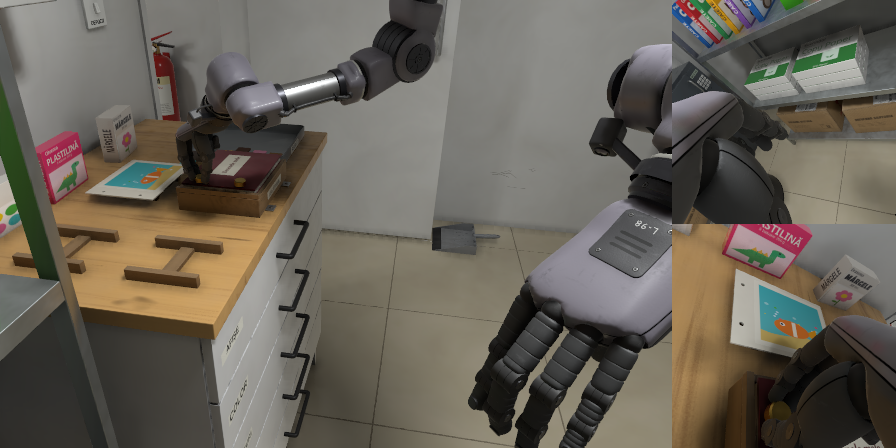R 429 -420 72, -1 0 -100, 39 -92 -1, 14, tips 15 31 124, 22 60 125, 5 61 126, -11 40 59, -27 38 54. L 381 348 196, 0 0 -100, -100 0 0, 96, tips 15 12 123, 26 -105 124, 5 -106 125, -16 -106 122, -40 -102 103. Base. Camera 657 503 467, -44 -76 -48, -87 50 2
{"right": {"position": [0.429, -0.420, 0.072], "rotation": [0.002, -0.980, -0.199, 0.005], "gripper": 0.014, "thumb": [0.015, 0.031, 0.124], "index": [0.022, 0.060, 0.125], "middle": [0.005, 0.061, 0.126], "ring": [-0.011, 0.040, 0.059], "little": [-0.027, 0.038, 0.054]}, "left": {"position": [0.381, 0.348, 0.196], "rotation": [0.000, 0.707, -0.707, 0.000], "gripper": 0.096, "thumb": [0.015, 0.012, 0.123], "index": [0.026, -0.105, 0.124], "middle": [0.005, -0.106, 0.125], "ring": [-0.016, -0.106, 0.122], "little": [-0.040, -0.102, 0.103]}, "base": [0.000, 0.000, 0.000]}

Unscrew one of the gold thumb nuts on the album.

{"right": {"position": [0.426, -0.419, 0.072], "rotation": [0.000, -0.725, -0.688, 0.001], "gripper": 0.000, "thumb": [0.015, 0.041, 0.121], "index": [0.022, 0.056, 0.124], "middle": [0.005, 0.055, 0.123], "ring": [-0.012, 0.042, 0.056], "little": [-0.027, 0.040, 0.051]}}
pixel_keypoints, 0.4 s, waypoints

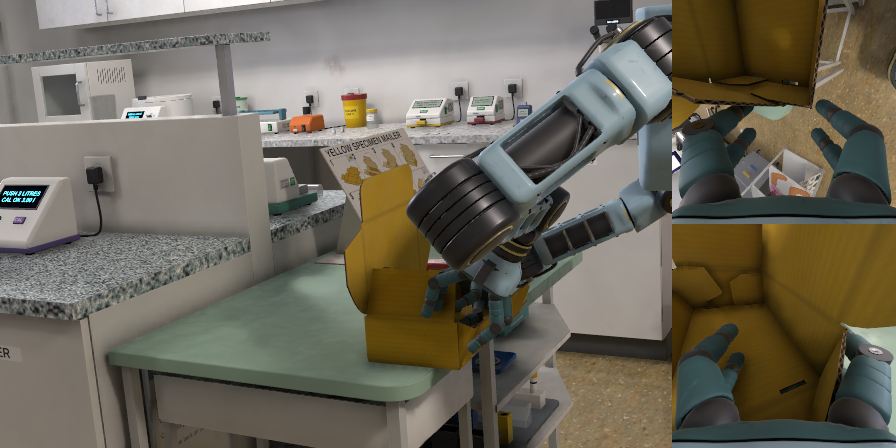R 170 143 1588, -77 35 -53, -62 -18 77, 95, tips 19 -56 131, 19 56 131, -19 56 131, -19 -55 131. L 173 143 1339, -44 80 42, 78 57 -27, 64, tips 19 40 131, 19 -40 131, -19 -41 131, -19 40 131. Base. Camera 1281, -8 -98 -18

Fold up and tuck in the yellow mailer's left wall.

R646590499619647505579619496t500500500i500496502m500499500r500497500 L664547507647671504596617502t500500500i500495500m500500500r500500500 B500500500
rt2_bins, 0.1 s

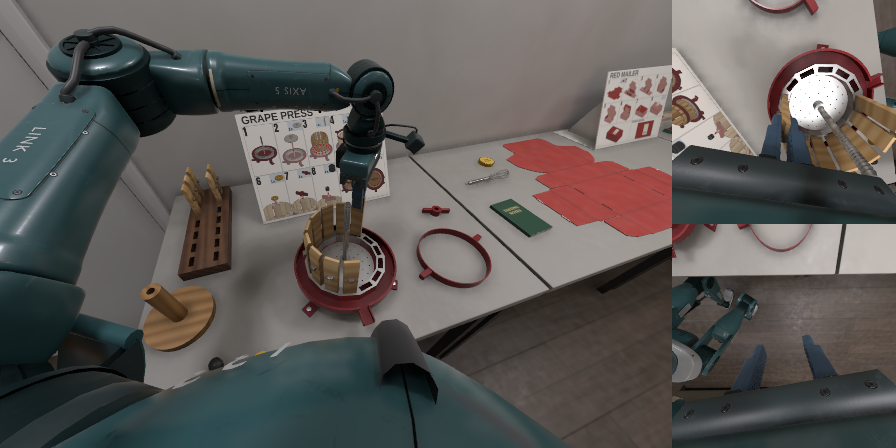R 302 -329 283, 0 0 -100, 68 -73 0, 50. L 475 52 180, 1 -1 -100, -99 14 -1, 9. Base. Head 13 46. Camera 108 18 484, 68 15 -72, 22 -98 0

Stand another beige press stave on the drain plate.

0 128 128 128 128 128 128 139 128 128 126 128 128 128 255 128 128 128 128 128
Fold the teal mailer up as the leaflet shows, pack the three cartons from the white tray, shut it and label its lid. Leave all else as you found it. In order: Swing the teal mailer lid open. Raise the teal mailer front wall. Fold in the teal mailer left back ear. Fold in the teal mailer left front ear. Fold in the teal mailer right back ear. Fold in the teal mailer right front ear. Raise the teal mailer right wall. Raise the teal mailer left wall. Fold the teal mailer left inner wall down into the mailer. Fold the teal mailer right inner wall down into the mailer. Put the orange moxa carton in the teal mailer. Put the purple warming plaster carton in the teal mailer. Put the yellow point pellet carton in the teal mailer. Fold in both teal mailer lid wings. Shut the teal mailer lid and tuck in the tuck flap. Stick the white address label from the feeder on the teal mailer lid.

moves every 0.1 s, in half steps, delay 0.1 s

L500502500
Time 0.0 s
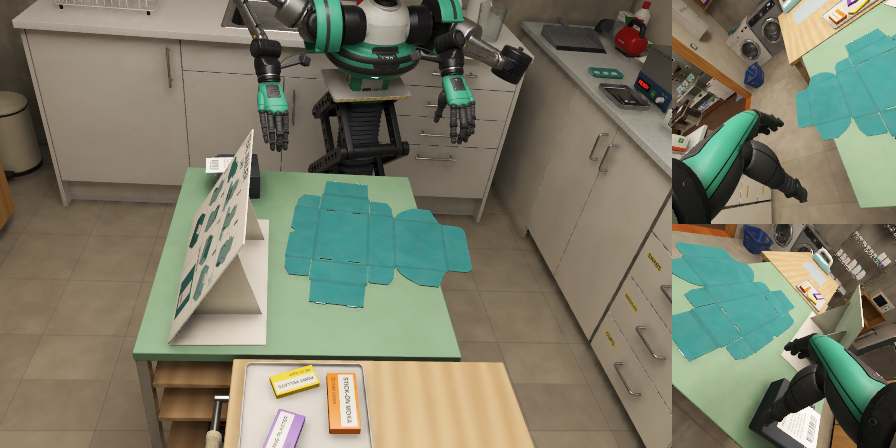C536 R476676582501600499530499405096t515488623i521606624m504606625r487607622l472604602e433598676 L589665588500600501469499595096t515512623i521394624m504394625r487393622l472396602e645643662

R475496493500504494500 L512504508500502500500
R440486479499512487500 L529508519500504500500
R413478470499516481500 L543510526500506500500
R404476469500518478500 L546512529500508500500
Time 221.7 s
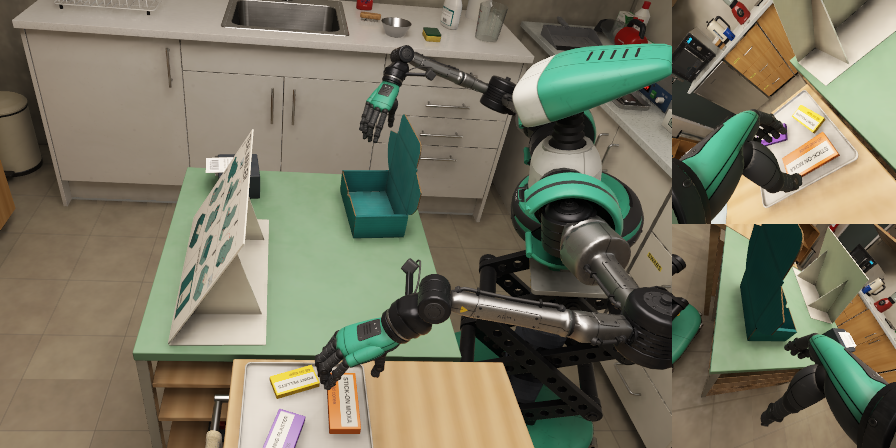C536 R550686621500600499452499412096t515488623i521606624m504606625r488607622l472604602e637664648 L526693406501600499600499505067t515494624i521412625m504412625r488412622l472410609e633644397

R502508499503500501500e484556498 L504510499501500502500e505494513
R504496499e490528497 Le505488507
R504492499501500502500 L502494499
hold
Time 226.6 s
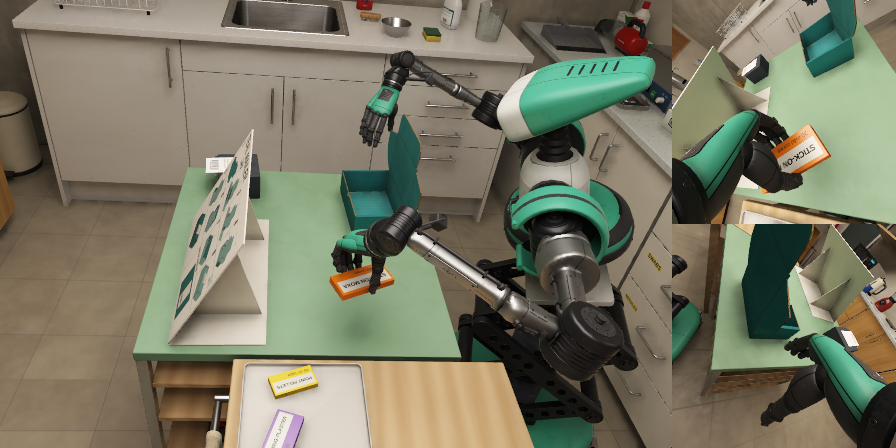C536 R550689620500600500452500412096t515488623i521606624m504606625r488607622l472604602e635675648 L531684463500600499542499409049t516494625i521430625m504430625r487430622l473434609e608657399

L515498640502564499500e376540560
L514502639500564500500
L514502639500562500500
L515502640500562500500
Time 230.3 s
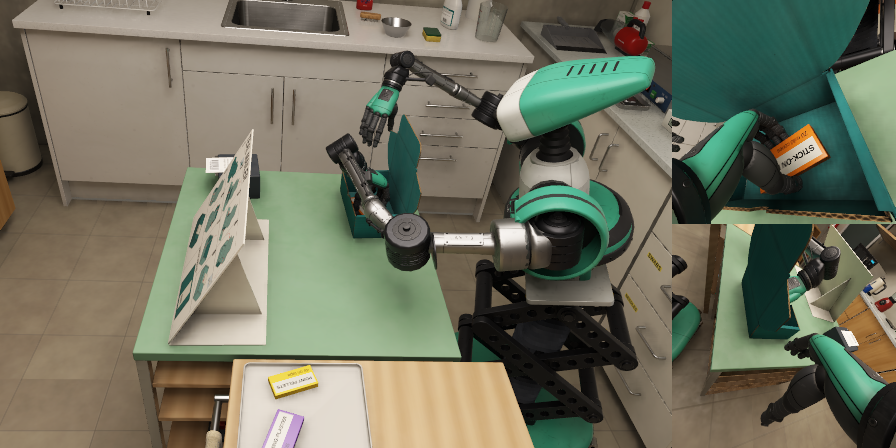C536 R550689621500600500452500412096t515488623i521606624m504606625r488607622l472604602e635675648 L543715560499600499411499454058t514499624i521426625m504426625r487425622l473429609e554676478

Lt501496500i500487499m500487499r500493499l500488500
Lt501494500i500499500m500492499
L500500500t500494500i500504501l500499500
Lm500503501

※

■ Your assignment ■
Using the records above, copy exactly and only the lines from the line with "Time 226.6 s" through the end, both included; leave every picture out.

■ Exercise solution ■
Time 226.6 s
C536 R550689620500600500452500412096t515488623i521606624m504606625r488607622l472604602e635675648 L531684463500600499542499409049t516494625i521430625m504430625r487430622l473434609e608657399

L515498640502564499500e376540560
L514502639500564500500
L514502639500562500500
L515502640500562500500
Time 230.3 s
C536 R550689621500600500452500412096t515488623i521606624m504606625r488607622l472604602e635675648 L543715560499600499411499454058t514499624i521426625m504426625r487425622l473429609e554676478

Lt501496500i500487499m500487499r500493499l500488500
Lt501494500i500499500m500492499
L500500500t500494500i500504501l500499500
Lm500503501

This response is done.